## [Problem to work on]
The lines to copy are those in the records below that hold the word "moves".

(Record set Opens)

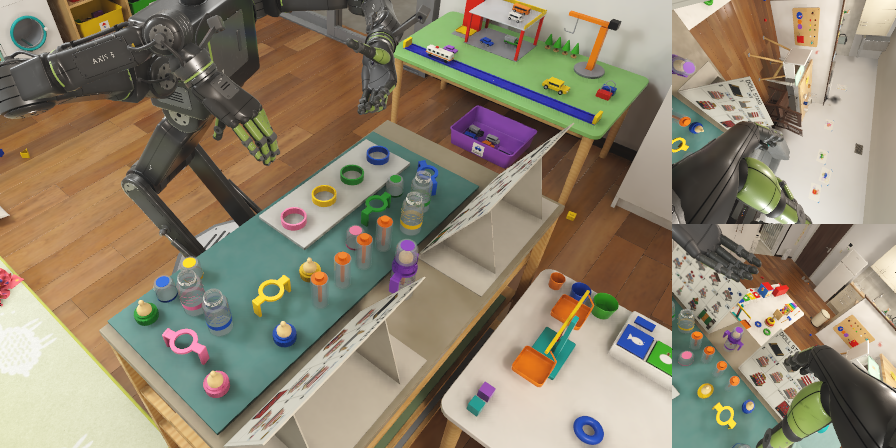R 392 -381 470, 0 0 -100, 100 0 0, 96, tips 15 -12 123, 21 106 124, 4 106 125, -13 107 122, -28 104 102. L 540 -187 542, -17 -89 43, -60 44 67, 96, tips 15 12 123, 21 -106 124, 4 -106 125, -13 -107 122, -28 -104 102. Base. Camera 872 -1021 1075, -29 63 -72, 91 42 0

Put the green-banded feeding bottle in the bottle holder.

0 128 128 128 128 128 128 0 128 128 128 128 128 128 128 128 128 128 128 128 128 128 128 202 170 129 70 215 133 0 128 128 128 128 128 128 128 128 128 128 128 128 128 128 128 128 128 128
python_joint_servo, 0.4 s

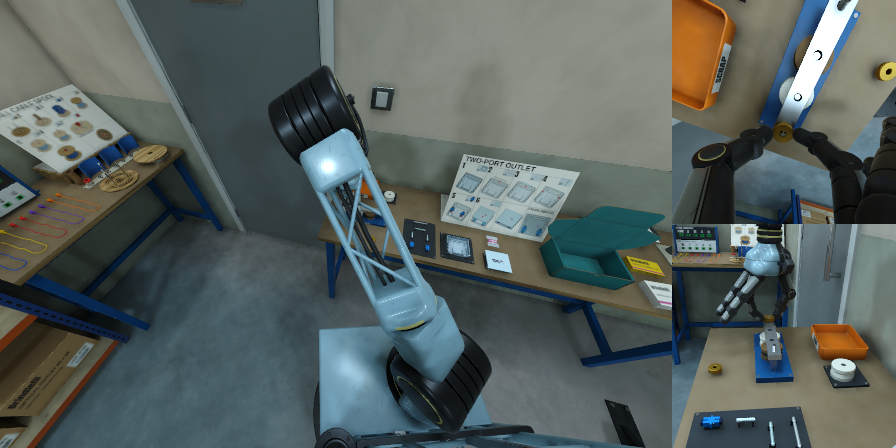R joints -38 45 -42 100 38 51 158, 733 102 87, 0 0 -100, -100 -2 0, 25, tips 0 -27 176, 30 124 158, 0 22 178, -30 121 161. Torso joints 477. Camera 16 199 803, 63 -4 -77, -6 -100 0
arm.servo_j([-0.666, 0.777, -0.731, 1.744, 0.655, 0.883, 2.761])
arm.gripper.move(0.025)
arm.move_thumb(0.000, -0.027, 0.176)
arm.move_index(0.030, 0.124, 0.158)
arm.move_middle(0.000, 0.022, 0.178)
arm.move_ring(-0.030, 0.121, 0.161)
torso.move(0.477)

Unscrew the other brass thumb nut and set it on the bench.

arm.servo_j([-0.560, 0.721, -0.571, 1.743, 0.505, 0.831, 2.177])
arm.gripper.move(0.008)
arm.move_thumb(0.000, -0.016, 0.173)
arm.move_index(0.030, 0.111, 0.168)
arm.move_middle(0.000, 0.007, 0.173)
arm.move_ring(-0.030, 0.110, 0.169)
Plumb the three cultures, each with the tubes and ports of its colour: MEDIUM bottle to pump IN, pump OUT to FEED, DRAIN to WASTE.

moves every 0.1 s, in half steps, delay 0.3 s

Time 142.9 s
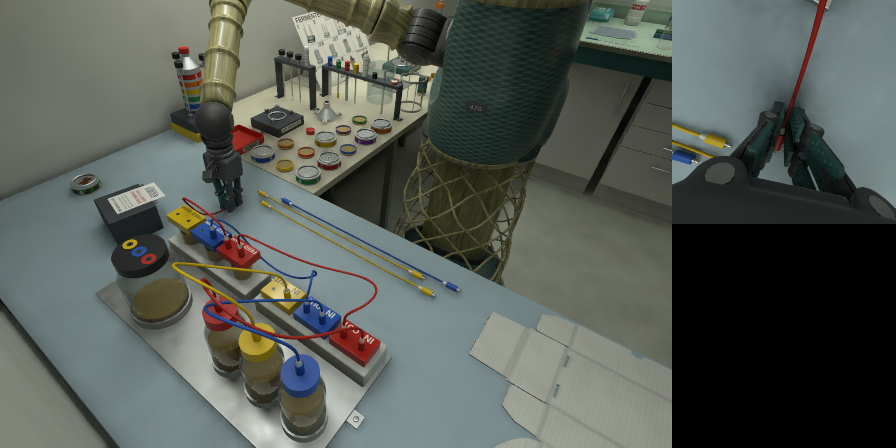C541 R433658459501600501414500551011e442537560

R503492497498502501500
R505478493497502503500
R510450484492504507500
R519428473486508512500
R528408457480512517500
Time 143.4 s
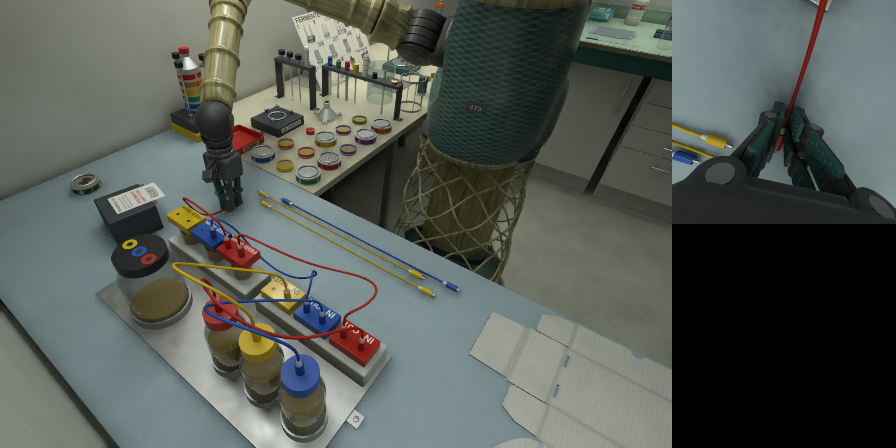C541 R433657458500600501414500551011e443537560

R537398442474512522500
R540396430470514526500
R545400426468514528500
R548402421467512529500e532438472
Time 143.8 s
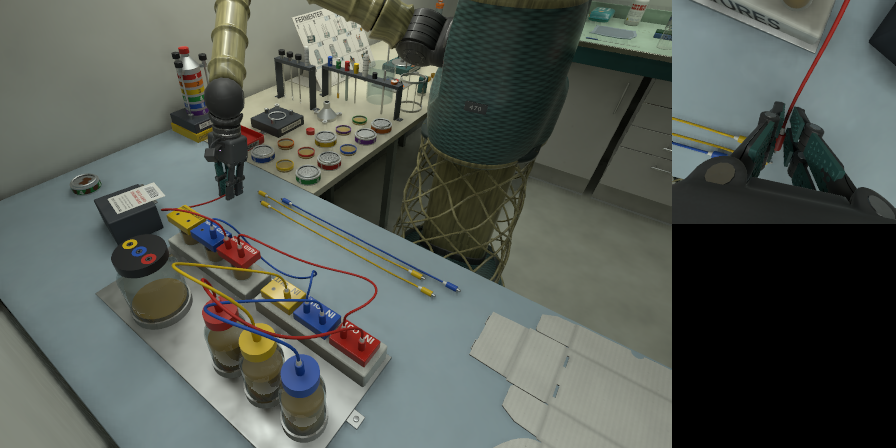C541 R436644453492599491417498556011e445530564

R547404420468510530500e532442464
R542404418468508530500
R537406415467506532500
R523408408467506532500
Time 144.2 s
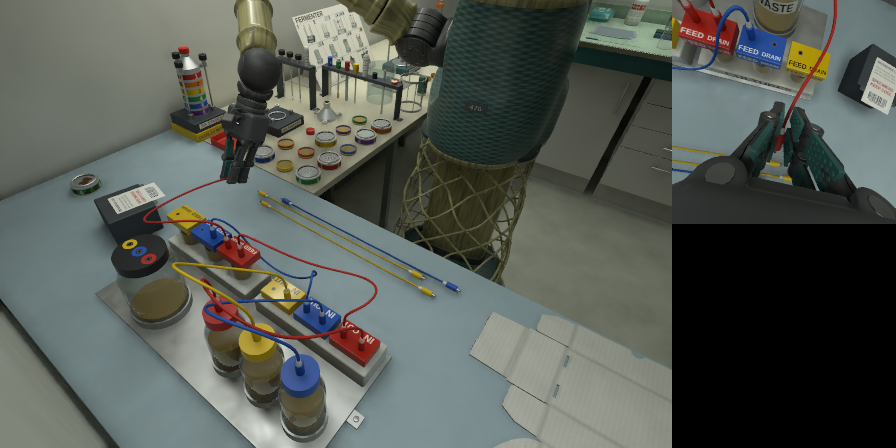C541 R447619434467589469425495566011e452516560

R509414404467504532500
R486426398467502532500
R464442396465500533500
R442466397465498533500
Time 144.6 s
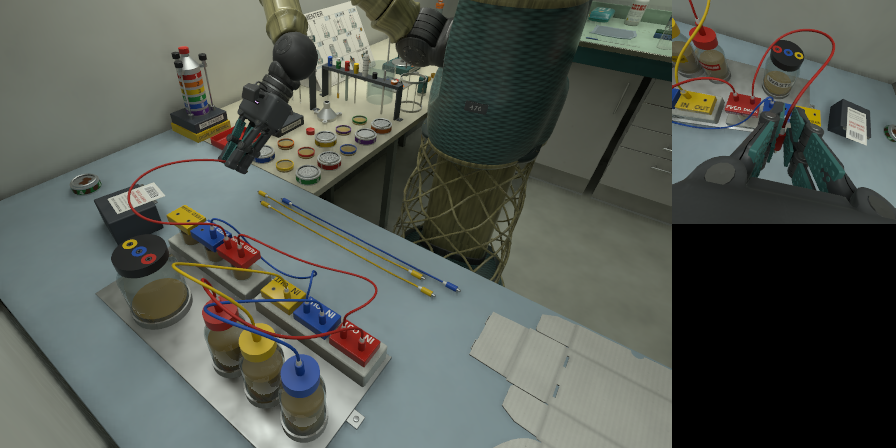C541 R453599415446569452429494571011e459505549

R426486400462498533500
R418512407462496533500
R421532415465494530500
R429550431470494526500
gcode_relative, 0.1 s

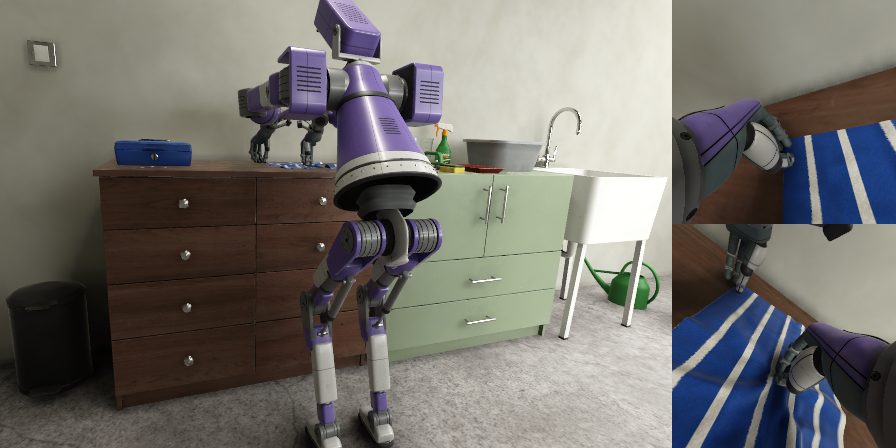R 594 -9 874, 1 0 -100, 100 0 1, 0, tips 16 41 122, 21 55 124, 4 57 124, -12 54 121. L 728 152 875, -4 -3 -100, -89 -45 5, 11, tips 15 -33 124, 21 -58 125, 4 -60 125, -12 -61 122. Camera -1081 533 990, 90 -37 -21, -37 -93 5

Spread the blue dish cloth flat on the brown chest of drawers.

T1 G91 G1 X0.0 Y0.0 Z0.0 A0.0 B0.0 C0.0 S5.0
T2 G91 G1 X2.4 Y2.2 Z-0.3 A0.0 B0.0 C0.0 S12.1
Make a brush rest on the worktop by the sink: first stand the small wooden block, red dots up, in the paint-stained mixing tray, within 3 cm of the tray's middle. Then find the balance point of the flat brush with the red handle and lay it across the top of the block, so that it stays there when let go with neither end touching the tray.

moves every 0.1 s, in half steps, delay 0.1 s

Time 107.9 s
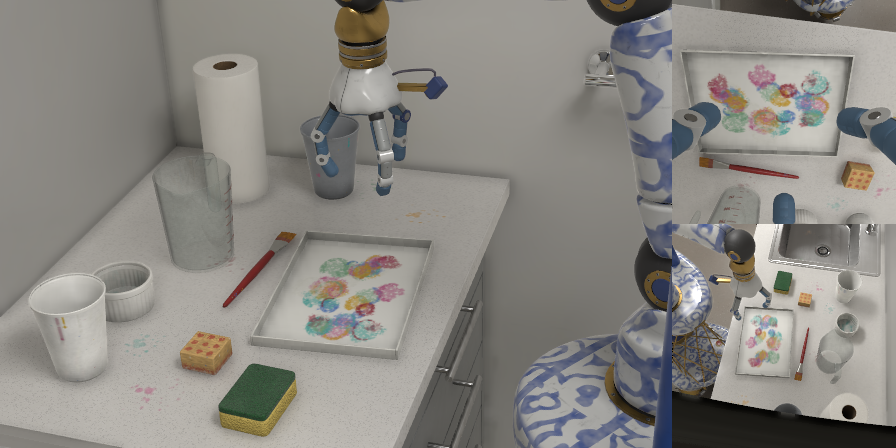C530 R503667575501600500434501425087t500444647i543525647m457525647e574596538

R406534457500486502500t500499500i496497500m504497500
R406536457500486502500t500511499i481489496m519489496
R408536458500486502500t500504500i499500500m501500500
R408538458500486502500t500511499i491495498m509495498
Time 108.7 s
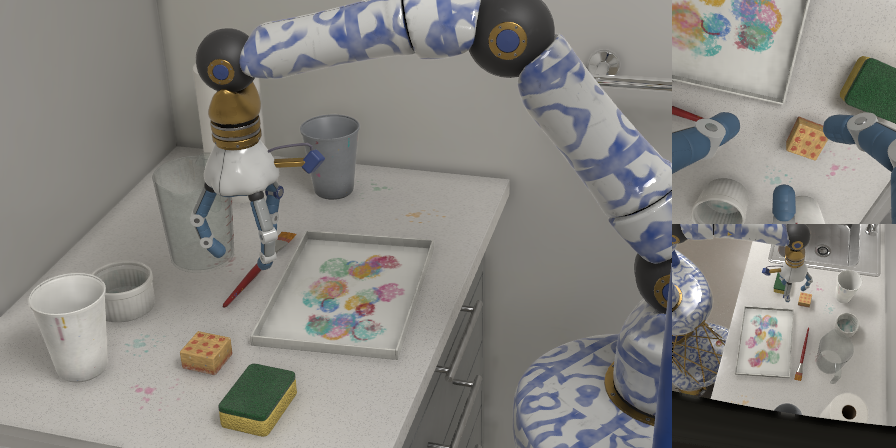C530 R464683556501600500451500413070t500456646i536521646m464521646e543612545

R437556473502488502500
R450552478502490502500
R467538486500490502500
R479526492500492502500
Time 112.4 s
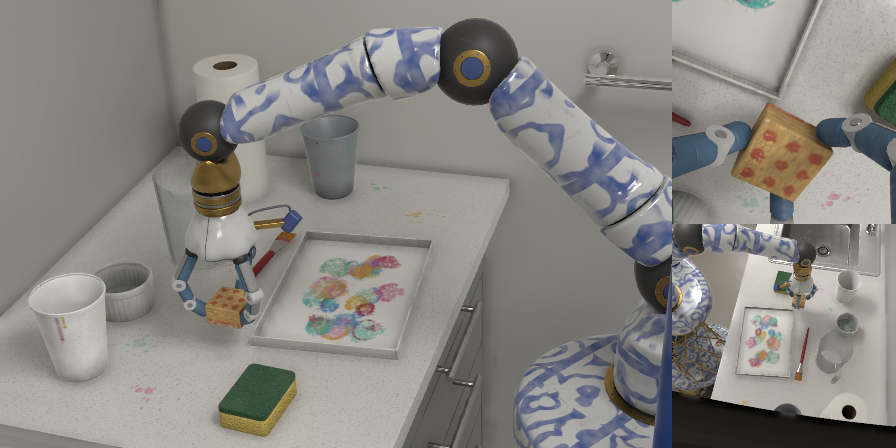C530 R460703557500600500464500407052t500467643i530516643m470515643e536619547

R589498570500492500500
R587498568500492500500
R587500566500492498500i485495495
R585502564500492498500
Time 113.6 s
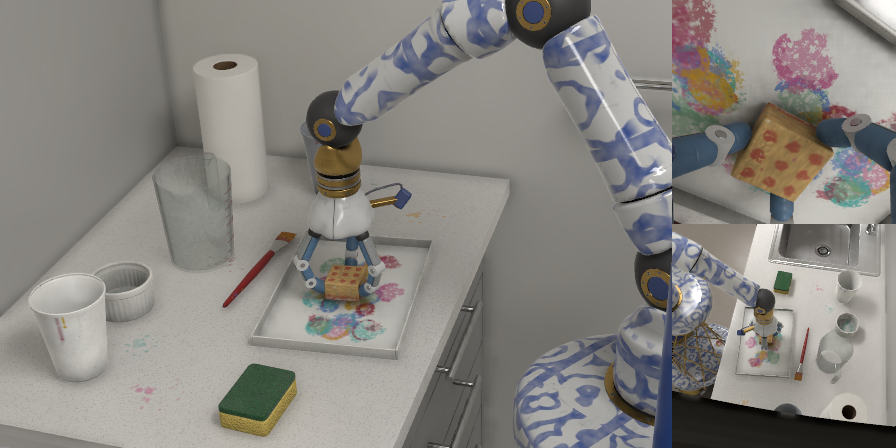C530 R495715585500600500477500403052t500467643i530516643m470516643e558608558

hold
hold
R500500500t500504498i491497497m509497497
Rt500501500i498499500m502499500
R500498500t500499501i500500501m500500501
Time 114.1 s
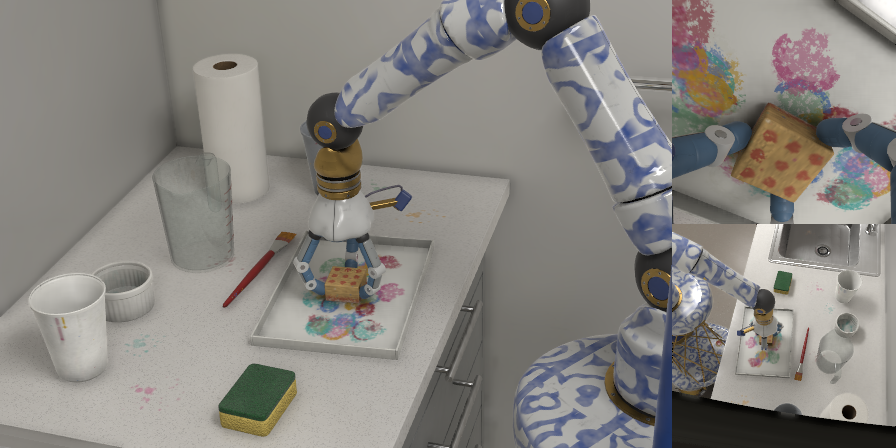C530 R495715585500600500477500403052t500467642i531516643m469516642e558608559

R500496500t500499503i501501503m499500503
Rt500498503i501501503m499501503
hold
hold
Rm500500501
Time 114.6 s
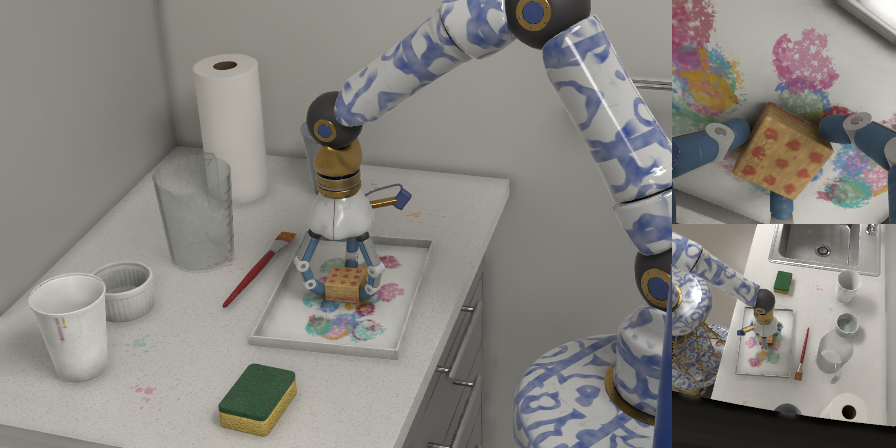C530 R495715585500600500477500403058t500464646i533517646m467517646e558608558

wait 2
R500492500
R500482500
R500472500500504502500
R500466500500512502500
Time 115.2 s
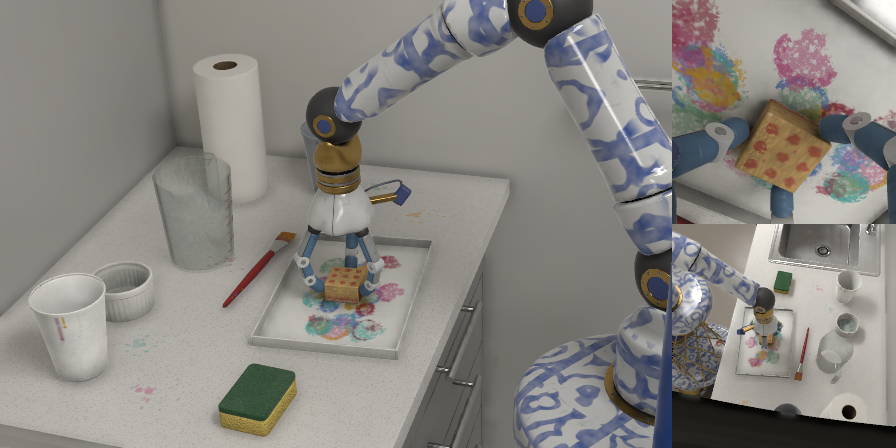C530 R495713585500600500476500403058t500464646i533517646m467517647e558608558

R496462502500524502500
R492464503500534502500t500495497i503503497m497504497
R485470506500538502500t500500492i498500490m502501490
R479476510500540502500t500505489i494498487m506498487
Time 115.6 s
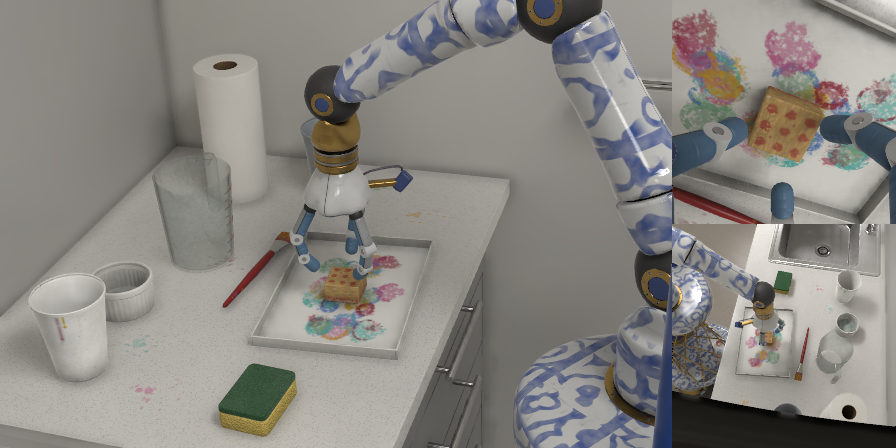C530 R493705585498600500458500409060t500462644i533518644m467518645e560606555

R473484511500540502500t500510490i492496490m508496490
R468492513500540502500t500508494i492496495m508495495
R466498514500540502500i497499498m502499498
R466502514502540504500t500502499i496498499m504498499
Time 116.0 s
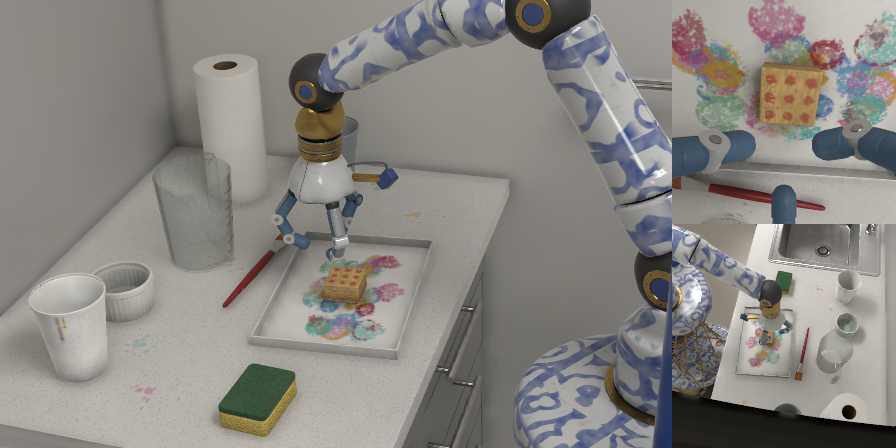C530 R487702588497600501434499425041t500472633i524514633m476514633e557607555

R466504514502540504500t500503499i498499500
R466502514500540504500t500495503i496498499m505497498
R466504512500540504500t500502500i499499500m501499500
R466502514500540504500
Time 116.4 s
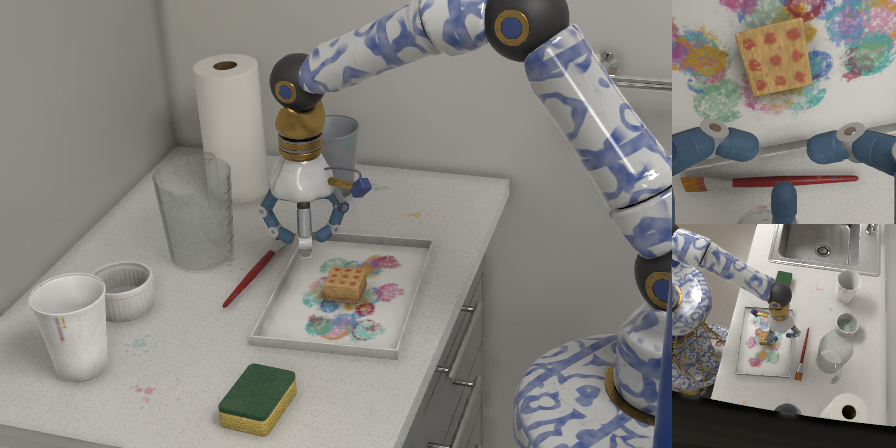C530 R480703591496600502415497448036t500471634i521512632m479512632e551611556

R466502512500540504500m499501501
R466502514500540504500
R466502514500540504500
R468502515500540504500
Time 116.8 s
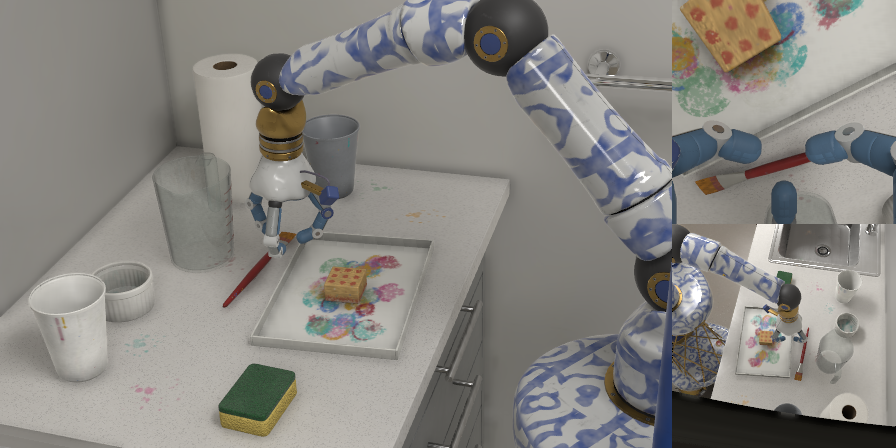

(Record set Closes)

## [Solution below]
moves every 0.1 s, in half steps, delay 0.3 s
moves every 0.1 s, in half steps, delay 0.1 s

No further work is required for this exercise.